Opened on Jan 29, 2012 at 7:47:10 PM
Closed on Sep 4, 2012 at 8:18:03 AM
#2117 closed Feature Request (Completed)
Improved _FileCountLines()
| Reported by: | Spiff59 | Owned by: | guinness |
|---|---|---|---|
| Milestone: | 3.3.9.5 | Component: | Standard UDFs |
| Version: | Severity: | None | |
| Keywords: | Cc: |
Description
The following version of _FileCountLines() is 60-70% faster than the production 3.3.8.0 version. It's MAIN improvement is that it uses roughly half the memory of the current version, enabling it to scan larger files and making it less susceptible to a memory allocation error.
Additionally, the helpfile does not document the existing @error = 2 condition, which is returned when scanning a 0-byte file.

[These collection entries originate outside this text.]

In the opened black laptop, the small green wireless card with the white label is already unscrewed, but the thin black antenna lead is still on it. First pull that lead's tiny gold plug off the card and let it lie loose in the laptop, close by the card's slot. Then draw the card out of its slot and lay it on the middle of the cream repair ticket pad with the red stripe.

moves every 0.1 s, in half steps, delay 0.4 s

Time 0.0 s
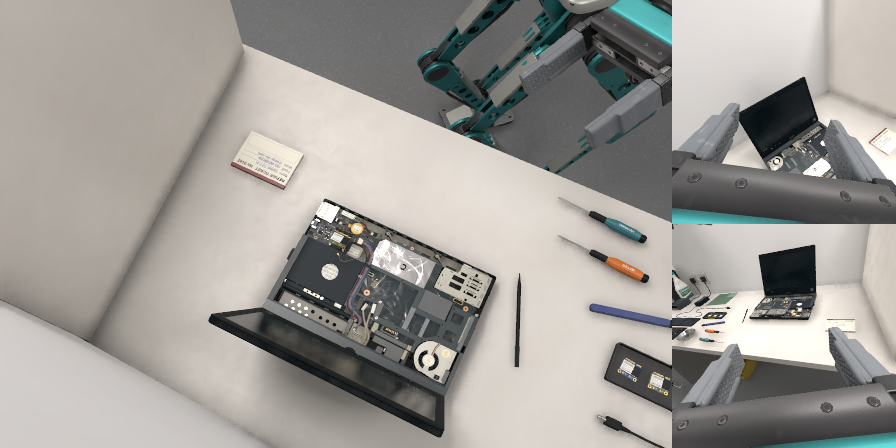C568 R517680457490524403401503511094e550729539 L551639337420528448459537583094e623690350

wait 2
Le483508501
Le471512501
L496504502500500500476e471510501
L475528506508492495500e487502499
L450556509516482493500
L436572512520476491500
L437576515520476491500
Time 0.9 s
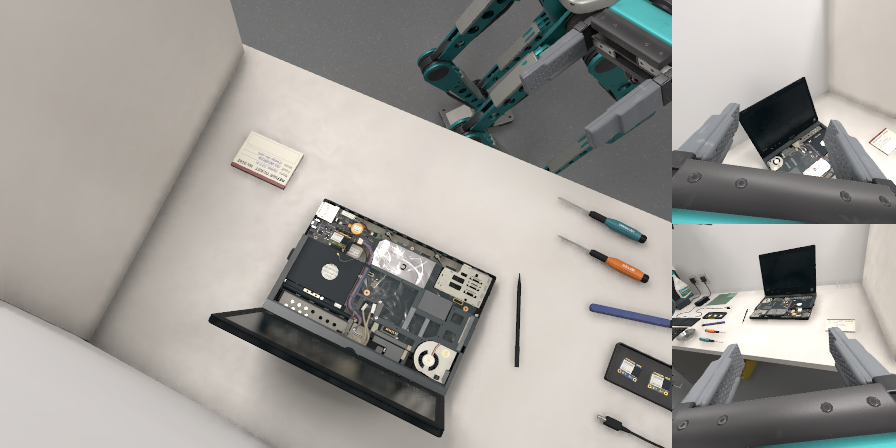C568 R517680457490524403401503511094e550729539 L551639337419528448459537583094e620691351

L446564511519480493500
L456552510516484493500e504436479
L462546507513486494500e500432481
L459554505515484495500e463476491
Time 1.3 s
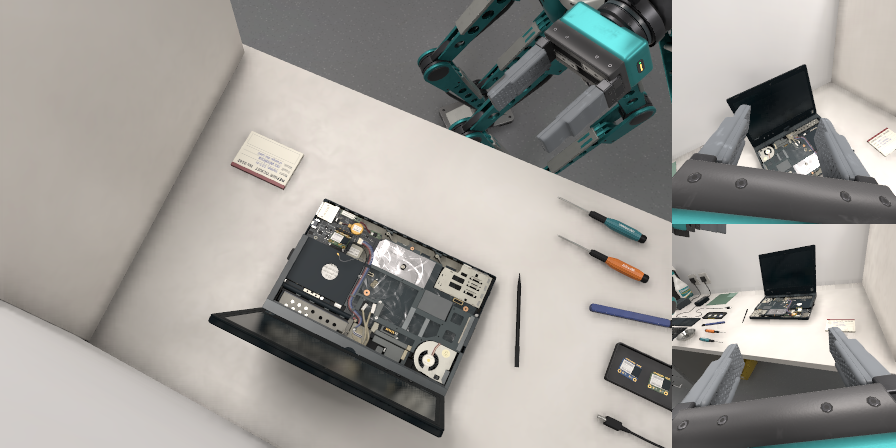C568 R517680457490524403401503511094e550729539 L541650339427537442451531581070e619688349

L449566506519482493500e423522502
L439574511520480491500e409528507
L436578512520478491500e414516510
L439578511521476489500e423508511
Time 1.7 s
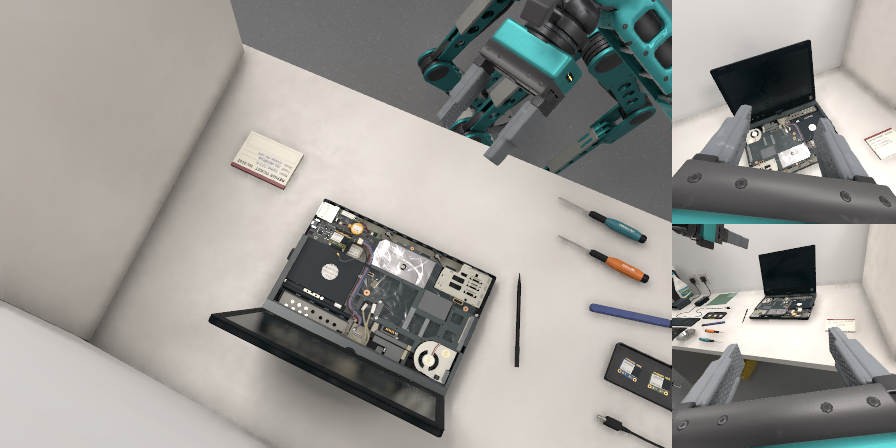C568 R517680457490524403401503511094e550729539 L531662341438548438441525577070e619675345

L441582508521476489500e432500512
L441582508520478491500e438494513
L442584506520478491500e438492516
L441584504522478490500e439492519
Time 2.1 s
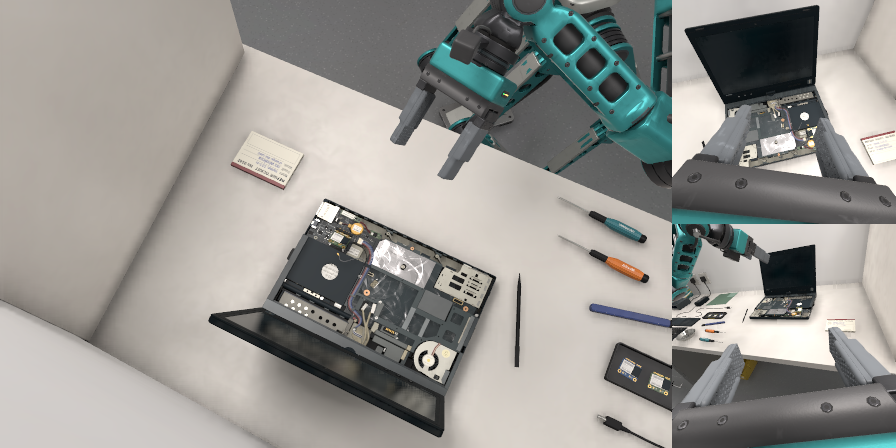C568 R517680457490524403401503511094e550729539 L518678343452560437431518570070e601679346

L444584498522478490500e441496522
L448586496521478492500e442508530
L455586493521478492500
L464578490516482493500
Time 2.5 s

Test script included. Remove the (extra) leading underslash on the function name if you intend to place it in production.
Thanks
#include <File.au3> $timer = TimerInit() ;$Lines = _FileCountLines(@ScriptDir & "\DataFile3.txt") $timer = TimerDiff($timer) / 1000 $timer2 = TimerInit() $Lines2 = __FileCountLines(@ScriptDir & "\DataFile3.txt") $timer2 = TimerDiff($timer2) / 1000 ;MsgBox(0,"", $Lines & " lines" & @CRLF & $timer & " seconds" & @CRLF & $Lines2 & " lines" & @CRLF & $timer2 & " seconds" ) Func __FileCountLines($sFilePath) Local $hFile = FileOpen($sFilePath, $FO_READ) If $hFile = -1 Then Return SetError(1, 0, 0) Local $sFileContent = StringStripWS(FileRead($hFile), 2) FileClose($hFile) StringRegExpReplace($sFileContent, "\n", "") ; terminated with linefeed terminated If Not @extended Then StringRegExpReplace($sFileContent, "\r", "") ; terminated with carriage return If Not @extended Then If StringLen($sFileContent) Then Return 1 ; single-line file Else Return SetError(2, 0, 0) ; empty file EndIf EndIf Return @extended EndFunc ;==>_FileCountLines
Attachments (0)
Change History (7)
comment:2 by , on Jan 29, 2012 at 8:06:23 PM
Poop on me! I tested without all the frills in the production version (edits, error handling, etc). When I added all the fluff after testing, I should have re-tested. The SRER version of this does not require the StringStripWS call, in fact it cuases the function to report 1 less line than exist in the file. The StringStripSW() sneeds to be removed.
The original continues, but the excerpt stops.